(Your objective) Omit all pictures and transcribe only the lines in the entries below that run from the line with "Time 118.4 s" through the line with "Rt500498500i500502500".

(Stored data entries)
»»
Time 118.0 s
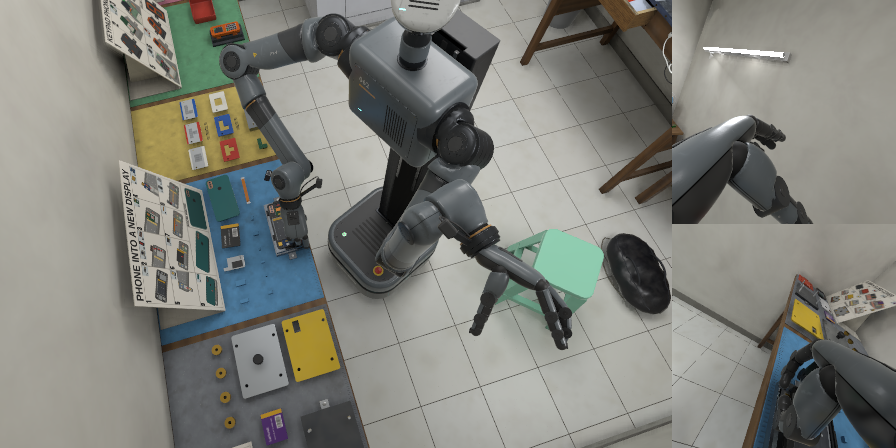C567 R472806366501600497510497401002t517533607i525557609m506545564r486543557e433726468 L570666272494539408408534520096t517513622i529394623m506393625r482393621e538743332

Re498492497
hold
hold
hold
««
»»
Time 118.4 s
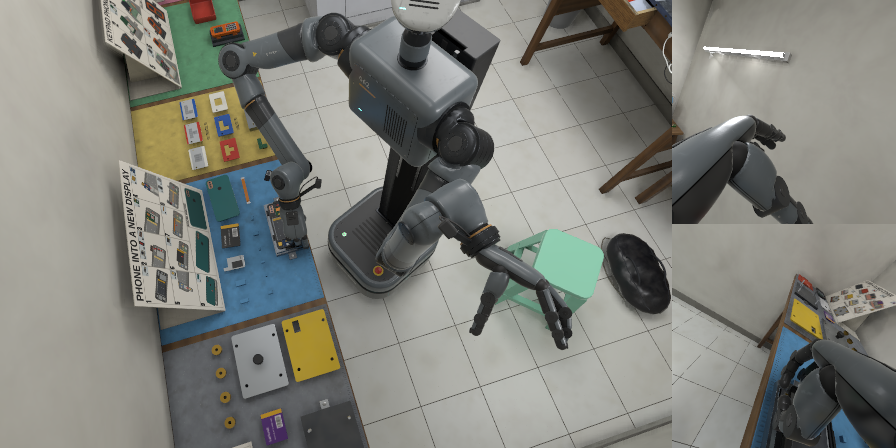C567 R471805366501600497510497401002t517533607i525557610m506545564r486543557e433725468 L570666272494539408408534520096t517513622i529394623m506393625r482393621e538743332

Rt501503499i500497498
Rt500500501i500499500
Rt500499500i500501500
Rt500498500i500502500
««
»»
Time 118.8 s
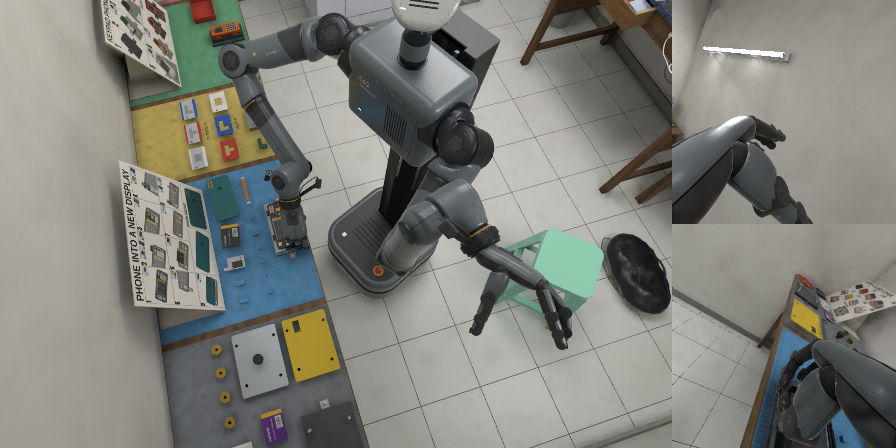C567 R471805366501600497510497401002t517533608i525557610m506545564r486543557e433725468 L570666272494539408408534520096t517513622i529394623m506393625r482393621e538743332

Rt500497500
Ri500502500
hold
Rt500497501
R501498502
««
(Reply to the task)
Time 118.4 s
C567 R471805366501600497510497401002t517533607i525557610m506545564r486543557e433725468 L570666272494539408408534520096t517513622i529394623m506393625r482393621e538743332

Rt501503499i500497498
Rt500500501i500499500
Rt500499500i500501500
Rt500498500i500502500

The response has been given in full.